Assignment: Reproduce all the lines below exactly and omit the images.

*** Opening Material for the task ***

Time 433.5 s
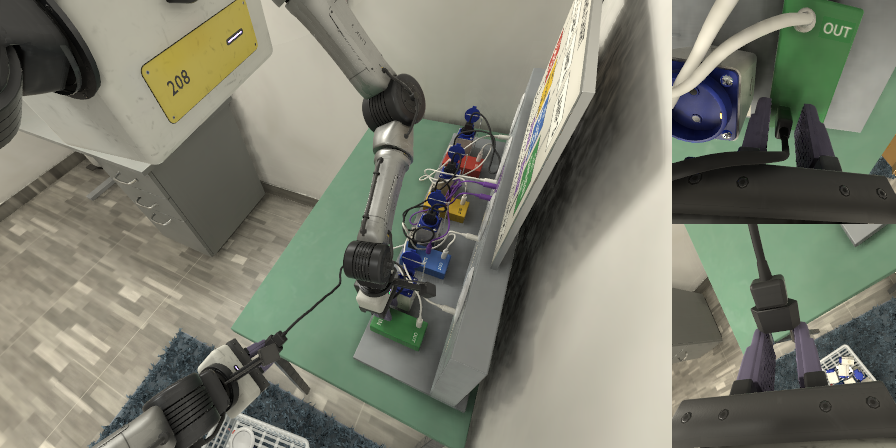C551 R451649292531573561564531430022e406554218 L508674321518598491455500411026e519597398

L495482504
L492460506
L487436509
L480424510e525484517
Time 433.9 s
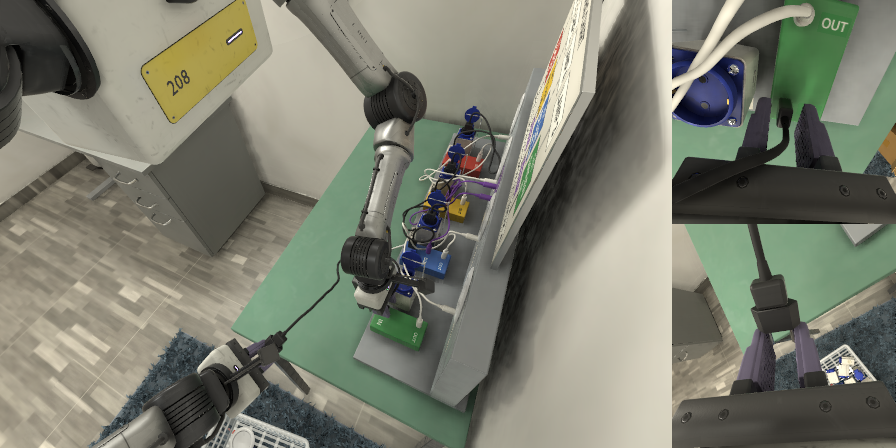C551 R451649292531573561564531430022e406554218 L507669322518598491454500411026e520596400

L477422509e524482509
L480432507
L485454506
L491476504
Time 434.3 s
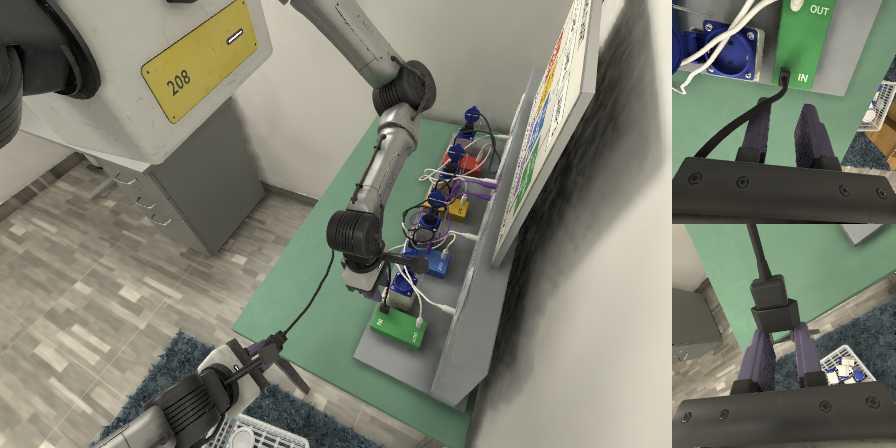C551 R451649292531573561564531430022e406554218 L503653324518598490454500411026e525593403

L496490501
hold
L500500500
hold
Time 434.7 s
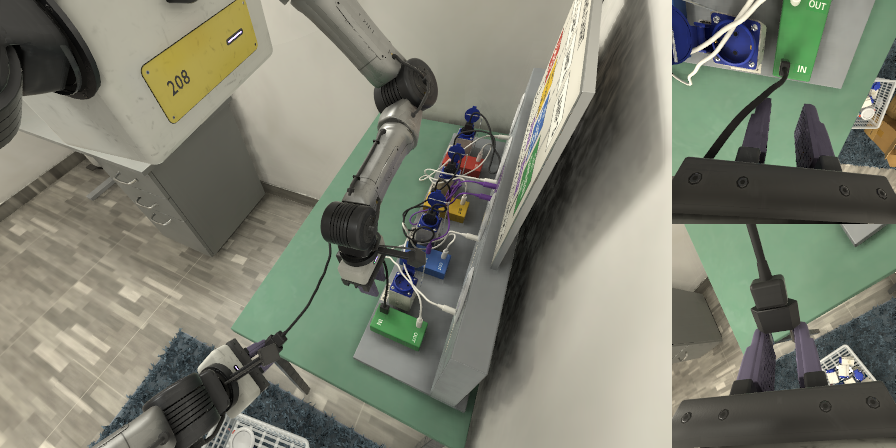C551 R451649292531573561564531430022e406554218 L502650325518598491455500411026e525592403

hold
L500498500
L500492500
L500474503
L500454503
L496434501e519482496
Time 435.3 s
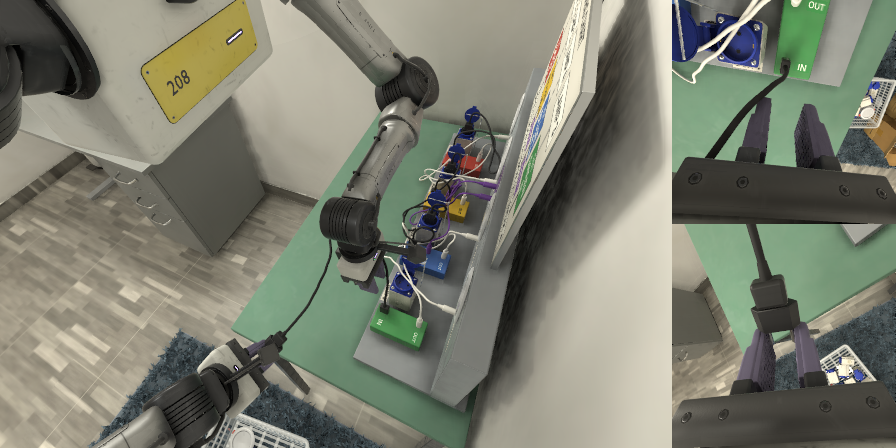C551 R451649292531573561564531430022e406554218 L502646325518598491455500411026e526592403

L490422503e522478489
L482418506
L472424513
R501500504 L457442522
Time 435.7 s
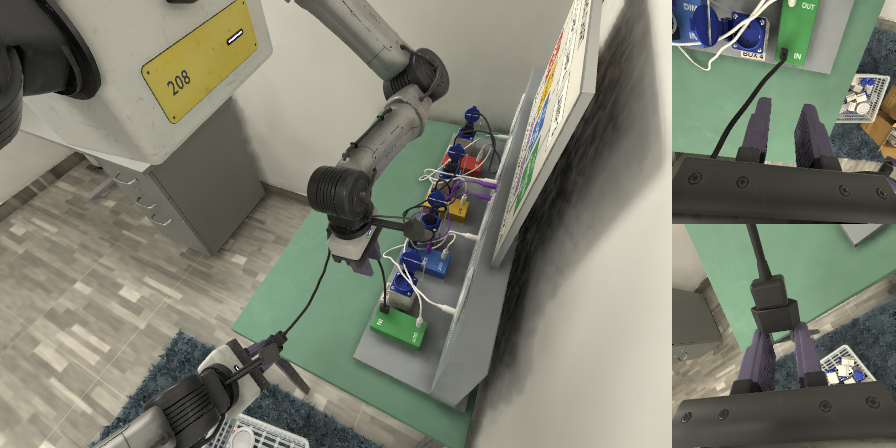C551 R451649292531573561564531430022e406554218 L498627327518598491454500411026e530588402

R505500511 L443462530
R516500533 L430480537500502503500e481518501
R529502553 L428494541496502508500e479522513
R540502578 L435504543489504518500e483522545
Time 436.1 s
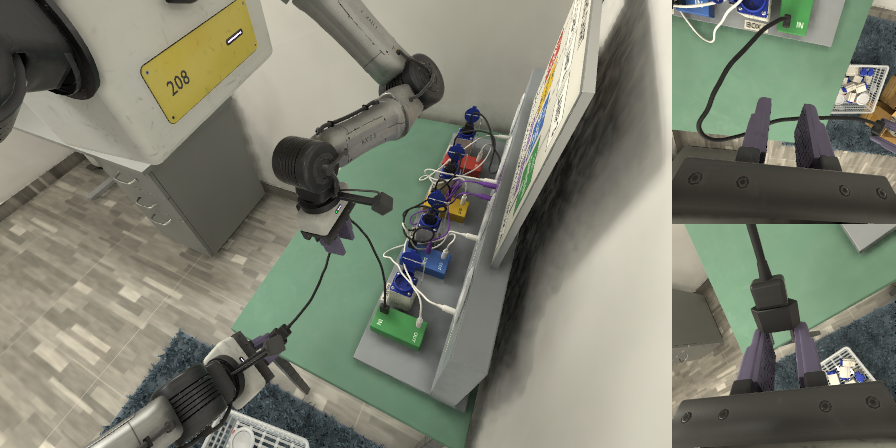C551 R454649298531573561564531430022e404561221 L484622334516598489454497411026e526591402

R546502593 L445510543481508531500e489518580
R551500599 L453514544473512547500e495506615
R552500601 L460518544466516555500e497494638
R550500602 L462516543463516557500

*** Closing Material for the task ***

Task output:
Time 433.5 s
C551 R451649292531573561564531430022e406554218 L508674321518598491455500411026e519597398

L495482504
L492460506
L487436509
L480424510e525484517
Time 433.9 s
C551 R451649292531573561564531430022e406554218 L507669322518598491454500411026e520596400

L477422509e524482509
L480432507
L485454506
L491476504
Time 434.3 s
C551 R451649292531573561564531430022e406554218 L503653324518598490454500411026e525593403

L496490501
hold
L500500500
hold
Time 434.7 s
C551 R451649292531573561564531430022e406554218 L502650325518598491455500411026e525592403

hold
L500498500
L500492500
L500474503
L500454503
L496434501e519482496
Time 435.3 s
C551 R451649292531573561564531430022e406554218 L502646325518598491455500411026e526592403

L490422503e522478489
L482418506
L472424513
R501500504 L457442522
Time 435.7 s
C551 R451649292531573561564531430022e406554218 L498627327518598491454500411026e530588402

R505500511 L443462530
R516500533 L430480537500502503500e481518501
R529502553 L428494541496502508500e479522513
R540502578 L435504543489504518500e483522545
Time 436.1 s
C551 R454649298531573561564531430022e404561221 L484622334516598489454497411026e526591402

R546502593 L445510543481508531500e489518580
R551500599 L453514544473512547500e495506615
R552500601 L460518544466516555500e497494638
R550500602 L462516543463516557500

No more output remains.